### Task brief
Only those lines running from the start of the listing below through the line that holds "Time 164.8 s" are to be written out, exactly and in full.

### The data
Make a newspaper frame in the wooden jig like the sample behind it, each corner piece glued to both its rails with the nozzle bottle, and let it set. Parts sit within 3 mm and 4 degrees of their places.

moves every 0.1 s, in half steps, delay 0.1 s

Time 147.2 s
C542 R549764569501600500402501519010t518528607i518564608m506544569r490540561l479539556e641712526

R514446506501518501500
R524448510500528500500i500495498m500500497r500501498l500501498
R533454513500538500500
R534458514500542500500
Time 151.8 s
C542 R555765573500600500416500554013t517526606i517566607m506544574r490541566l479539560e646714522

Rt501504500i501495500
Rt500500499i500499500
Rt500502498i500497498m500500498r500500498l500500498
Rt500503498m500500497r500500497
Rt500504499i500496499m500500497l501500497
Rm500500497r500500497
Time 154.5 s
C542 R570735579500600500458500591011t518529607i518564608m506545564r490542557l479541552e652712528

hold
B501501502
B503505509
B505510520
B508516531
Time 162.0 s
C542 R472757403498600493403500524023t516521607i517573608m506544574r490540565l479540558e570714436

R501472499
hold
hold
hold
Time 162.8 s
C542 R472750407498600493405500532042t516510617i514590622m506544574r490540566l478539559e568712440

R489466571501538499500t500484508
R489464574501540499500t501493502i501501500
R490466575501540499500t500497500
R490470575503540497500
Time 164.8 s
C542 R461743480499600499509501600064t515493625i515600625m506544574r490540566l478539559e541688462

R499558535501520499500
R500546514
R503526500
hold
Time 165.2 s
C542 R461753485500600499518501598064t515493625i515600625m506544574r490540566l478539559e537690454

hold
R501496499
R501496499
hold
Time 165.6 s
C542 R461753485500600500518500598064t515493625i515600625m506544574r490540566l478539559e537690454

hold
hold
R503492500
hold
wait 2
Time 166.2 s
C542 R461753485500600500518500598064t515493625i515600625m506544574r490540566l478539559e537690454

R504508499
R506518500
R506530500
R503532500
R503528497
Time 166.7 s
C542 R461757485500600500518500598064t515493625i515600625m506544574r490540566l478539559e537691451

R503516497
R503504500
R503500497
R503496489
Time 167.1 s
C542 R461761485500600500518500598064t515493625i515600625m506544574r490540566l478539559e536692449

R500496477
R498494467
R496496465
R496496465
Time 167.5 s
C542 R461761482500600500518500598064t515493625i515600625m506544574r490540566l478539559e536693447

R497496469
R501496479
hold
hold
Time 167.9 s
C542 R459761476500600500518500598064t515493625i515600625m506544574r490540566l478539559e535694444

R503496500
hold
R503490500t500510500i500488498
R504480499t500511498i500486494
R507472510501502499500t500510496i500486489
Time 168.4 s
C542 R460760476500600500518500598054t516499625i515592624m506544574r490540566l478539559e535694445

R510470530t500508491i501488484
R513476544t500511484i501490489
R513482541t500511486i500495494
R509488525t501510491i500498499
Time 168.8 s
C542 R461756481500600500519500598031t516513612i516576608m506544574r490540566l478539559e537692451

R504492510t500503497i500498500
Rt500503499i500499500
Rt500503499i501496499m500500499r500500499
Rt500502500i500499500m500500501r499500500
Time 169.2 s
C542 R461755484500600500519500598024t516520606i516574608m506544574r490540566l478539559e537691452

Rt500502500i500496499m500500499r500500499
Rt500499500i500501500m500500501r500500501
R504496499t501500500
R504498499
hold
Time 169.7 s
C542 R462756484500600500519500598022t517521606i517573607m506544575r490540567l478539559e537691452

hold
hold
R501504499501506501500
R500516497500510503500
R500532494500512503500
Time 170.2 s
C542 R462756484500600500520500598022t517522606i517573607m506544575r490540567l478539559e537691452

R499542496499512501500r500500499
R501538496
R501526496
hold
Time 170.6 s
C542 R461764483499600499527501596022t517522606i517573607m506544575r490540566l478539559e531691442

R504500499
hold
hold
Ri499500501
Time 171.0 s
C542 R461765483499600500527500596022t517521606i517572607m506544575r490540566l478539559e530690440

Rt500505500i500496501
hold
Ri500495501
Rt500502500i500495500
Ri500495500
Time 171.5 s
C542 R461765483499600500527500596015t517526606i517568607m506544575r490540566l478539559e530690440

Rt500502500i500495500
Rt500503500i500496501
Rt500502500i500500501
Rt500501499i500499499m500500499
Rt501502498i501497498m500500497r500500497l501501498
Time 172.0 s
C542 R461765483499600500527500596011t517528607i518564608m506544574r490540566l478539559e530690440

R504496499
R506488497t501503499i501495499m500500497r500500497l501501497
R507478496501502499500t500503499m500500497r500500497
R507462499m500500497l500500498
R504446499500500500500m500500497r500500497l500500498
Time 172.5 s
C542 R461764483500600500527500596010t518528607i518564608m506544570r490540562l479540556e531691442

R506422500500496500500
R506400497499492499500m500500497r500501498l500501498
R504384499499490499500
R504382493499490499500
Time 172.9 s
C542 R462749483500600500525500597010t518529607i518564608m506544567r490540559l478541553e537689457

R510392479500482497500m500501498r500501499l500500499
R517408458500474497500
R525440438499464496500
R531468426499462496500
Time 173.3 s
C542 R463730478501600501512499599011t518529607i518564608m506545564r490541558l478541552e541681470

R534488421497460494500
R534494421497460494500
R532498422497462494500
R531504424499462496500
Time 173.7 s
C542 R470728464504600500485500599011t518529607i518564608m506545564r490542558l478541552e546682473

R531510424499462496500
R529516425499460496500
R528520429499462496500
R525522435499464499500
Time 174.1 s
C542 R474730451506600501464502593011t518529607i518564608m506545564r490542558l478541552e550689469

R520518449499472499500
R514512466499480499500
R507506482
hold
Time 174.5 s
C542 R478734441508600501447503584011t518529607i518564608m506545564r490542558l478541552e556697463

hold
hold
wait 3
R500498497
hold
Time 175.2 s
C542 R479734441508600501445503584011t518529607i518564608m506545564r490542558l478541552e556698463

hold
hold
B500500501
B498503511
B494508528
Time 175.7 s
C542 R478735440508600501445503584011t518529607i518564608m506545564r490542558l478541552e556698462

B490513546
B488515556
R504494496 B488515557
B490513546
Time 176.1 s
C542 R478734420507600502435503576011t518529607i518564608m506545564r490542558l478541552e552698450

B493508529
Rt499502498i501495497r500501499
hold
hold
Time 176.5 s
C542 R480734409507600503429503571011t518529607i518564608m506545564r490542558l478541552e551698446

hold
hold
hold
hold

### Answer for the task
Make a newspaper frame in the wooden jig like the sample behind it, each corner piece glued to both its rails with the nozzle bottle, and let it set. Parts sit within 3 mm and 4 degrees of their places.

moves every 0.1 s, in half steps, delay 0.1 s

Time 147.2 s
C542 R549764569501600500402501519010t518528607i518564608m506544569r490540561l479539556e641712526

R514446506501518501500
R524448510500528500500i500495498m500500497r500501498l500501498
R533454513500538500500
R534458514500542500500
Time 151.8 s
C542 R555765573500600500416500554013t517526606i517566607m506544574r490541566l479539560e646714522

Rt501504500i501495500
Rt500500499i500499500
Rt500502498i500497498m500500498r500500498l500500498
Rt500503498m500500497r500500497
Rt500504499i500496499m500500497l501500497
Rm500500497r500500497
Time 154.5 s
C542 R570735579500600500458500591011t518529607i518564608m506545564r490542557l479541552e652712528

hold
B501501502
B503505509
B505510520
B508516531
Time 162.0 s
C542 R472757403498600493403500524023t516521607i517573608m506544574r490540565l479540558e570714436

R501472499
hold
hold
hold
Time 162.8 s
C542 R472750407498600493405500532042t516510617i514590622m506544574r490540566l478539559e568712440

R489466571501538499500t500484508
R489464574501540499500t501493502i501501500
R490466575501540499500t500497500
R490470575503540497500
Time 164.8 s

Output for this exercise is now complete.